Prices in China for rebar construction steel on Monday hit their highest in nearly seven years, boosted by concerns over tight supply.
Prices were buoyed by market chatter on Monday afternoon that mills in Jiangsu, China's No.2 steelmaking province, could face tighter environmental inspections and be forced to cut output by half in November when an international trade fair is held in a nearby region.
However, an official at Jiangsu's Iron and Steel Association and two steel mills in Jiangsu province told Reuters they had not received notice of any such moves from the government.
That followed market talk on Friday that Tangshan, the top steelmaking city in China, is considering bringing forward the start of planned winter production cuts by two months to Sept. 1, meaning there would be no gap between those and summer cuts due to end on Aug. 31.
However, Tangshan's Iron and Steel Association and two steel mills in the city told Reuters that the government had not issued such orders to them.

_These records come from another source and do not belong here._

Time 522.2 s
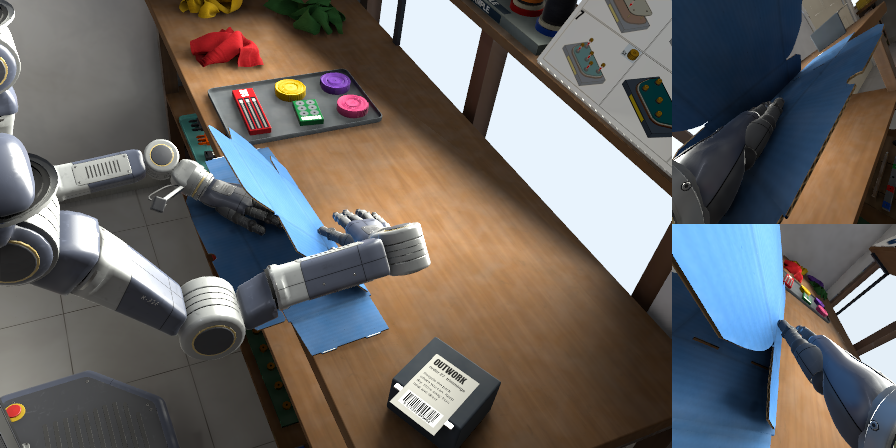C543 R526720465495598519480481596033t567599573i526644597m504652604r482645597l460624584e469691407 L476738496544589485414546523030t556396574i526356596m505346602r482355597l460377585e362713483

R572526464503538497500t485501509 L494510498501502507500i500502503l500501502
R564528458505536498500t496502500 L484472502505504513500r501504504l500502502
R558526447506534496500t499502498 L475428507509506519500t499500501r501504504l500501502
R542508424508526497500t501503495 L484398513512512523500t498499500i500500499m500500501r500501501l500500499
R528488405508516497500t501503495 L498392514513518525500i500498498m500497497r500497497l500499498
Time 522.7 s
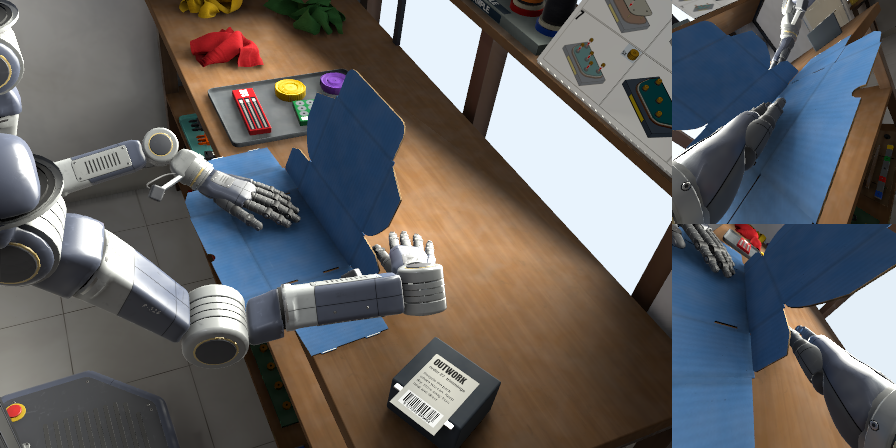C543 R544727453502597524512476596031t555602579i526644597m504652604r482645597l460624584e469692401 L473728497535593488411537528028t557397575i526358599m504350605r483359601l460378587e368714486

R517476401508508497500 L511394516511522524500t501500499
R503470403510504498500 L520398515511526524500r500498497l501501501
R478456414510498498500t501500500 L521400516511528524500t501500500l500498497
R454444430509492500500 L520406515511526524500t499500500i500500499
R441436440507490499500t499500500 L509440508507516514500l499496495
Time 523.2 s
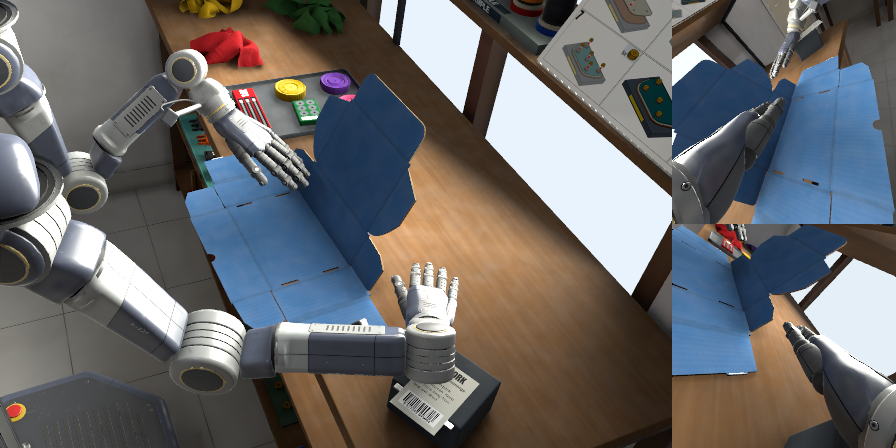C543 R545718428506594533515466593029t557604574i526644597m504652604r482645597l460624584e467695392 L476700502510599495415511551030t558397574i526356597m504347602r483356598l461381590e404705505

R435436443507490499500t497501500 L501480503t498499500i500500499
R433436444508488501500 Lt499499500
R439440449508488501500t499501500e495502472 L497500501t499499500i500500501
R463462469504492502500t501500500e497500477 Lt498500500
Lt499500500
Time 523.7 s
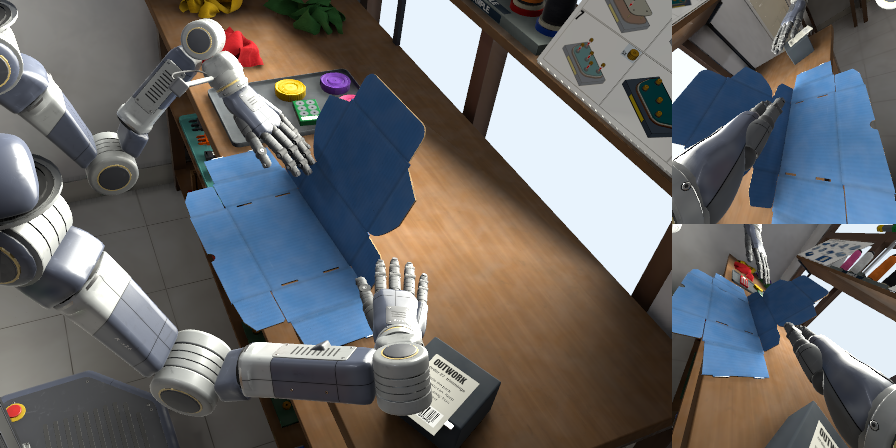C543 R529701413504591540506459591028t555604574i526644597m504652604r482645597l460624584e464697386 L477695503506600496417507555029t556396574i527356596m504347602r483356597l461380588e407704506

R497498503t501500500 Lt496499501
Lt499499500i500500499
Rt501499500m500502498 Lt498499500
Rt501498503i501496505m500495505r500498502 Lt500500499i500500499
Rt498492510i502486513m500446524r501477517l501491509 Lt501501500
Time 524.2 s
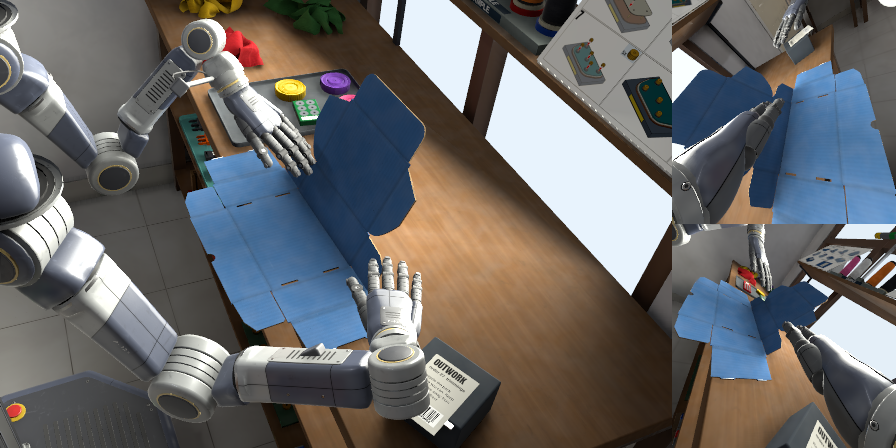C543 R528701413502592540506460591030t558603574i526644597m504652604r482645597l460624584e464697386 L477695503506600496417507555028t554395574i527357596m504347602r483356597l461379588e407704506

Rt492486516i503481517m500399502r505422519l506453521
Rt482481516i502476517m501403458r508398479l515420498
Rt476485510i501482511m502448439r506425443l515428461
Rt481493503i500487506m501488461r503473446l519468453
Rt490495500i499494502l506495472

The smog-blanketed city was identified as one of the most polluted cities among 169 regions monitored by the environmental ministry in July.

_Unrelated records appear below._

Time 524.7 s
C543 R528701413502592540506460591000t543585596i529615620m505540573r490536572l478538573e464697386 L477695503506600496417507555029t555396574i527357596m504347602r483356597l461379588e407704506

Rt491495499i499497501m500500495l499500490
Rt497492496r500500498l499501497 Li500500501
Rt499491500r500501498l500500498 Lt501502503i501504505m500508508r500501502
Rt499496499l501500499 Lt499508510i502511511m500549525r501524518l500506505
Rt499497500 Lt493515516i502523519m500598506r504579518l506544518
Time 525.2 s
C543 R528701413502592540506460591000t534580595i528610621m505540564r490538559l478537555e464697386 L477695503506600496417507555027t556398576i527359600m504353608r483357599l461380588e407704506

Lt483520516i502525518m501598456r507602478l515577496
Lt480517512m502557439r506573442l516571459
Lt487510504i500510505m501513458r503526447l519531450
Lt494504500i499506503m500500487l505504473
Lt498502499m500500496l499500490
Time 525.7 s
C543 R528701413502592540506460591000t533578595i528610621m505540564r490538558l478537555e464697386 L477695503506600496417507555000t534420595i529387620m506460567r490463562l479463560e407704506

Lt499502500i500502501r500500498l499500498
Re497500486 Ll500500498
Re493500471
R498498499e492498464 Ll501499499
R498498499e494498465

"Some mills are carrying out even bigger rates of capacity cutting than the level the government requested (over the summer). We expect the production restrictions will not be lifted even after summer ends," said a Tangshan-based steel trader. He declined to be identified as he was not authorised to speak with media.
Benchmark Shanghai rebar prices on Monday surged as much as 4.5 percent to 4,413 yuan ($641.98) a tonne, their highest since late-September in 2011.

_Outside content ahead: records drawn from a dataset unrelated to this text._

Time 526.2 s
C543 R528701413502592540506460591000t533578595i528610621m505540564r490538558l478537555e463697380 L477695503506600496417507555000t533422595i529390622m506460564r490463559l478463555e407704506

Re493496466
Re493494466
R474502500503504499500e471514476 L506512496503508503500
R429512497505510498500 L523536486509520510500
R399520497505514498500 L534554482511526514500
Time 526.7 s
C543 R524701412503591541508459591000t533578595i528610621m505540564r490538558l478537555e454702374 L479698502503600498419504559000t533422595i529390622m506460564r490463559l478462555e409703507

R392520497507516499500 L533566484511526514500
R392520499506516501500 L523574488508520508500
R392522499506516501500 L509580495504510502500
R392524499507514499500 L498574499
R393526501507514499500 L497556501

The most-active hot-rolled coil on the Shanghai Futures Exchange hit an all-time high of 4,337 yuan before closing at 4,324 yuan on Monday.
Weekly stockpiles of steel products in China had added 74,600 tonnes to 10.07 million tonnes as of Friday, data from consultancy Mysteel showed, with rebar stocks increasing 0.1 percent and hot-rolled coil stocks rising 0.8 percent.
Utilisation rates at steel mills across the country last week stayed at the same level as the week before at 66.16 percent, Mysteel data showed.
Meanwhile, prices for steelmaking raw materials also climbed on Monday alongside steel products.
The most-active coking coal on the Dalian Commodity Exchange closed up 3 percent at 1,328 yuan a tonne, after earlier touching its strongest since mid-June at 1,341 yuan.
Coke prices continued to rise on Monday after surging nearly 8 percent to a record-high in the previous trading session. They were up 1.5 percent at 2,669 yuan a tonne when the market closed at 0700 GMT.
The rally in coke prices has prompted traders in the world's top producer to hoard stocks amid fears of further production curbs and forced some exporters to stop shipping out the steelmaking ingredient.
Spot coke prices have surged 300 yuan since the beginning of August when regional environmental checks started in the major coke producing province of Shanxi. On Monday, some coke plants added another 100 yuan to physical prices to 2,550 yuan a tonne, according to industry sources.
Dalian iron ore prices rose 1.7 percent to 506.5 yuan a tonne.